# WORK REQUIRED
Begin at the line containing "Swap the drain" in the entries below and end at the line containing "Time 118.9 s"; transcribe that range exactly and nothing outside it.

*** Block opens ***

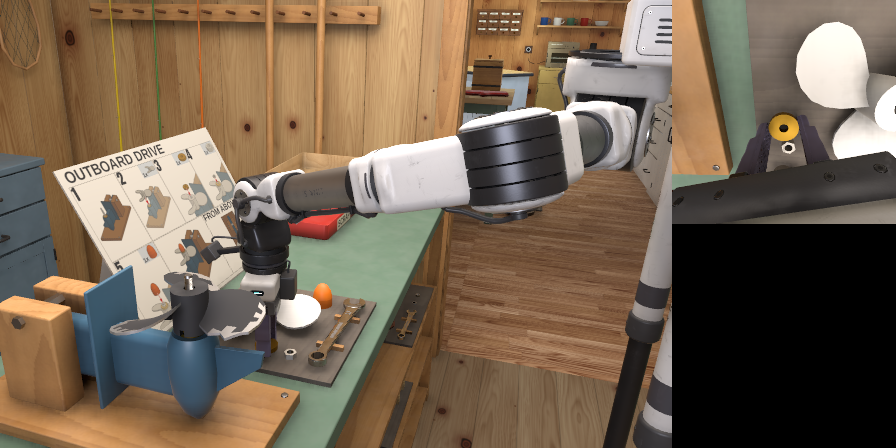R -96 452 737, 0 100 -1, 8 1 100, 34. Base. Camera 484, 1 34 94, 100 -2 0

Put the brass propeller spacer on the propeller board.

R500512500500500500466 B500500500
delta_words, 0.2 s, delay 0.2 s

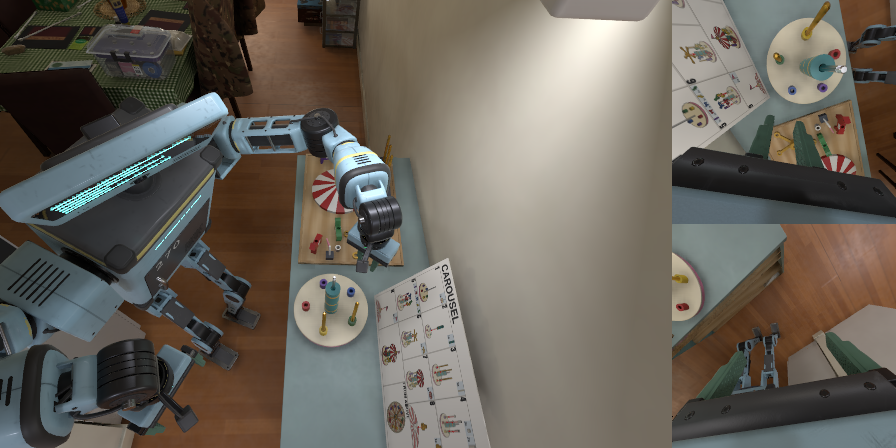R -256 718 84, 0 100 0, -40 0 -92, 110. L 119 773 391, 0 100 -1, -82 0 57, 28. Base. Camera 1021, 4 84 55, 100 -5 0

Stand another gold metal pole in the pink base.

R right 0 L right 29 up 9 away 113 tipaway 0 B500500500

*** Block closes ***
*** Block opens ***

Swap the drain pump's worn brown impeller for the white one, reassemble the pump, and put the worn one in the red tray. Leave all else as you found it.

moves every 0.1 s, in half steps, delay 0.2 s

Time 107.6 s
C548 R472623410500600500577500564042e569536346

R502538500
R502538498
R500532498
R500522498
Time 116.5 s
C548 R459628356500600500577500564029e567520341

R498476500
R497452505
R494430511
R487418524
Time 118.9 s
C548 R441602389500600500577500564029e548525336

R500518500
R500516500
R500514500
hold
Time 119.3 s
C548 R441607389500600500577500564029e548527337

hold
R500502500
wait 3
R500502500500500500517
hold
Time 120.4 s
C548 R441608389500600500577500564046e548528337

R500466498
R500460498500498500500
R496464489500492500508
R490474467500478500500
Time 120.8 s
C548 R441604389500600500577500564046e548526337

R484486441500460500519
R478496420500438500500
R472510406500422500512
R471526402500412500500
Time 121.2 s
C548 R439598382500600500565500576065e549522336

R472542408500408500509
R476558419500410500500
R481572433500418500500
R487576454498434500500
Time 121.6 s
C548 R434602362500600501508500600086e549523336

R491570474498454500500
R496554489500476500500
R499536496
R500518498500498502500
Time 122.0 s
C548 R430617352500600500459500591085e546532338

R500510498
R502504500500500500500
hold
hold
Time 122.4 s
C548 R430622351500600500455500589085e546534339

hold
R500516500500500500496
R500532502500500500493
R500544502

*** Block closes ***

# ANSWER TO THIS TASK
Swap the drain pump's worn brown impeller for the white one, reassemble the pump, and put the worn one in the red tray. Leave all else as you found it.

moves every 0.1 s, in half steps, delay 0.2 s

Time 107.6 s
C548 R472623410500600500577500564042e569536346

R502538500
R502538498
R500532498
R500522498
Time 116.5 s
C548 R459628356500600500577500564029e567520341

R498476500
R497452505
R494430511
R487418524
Time 118.9 s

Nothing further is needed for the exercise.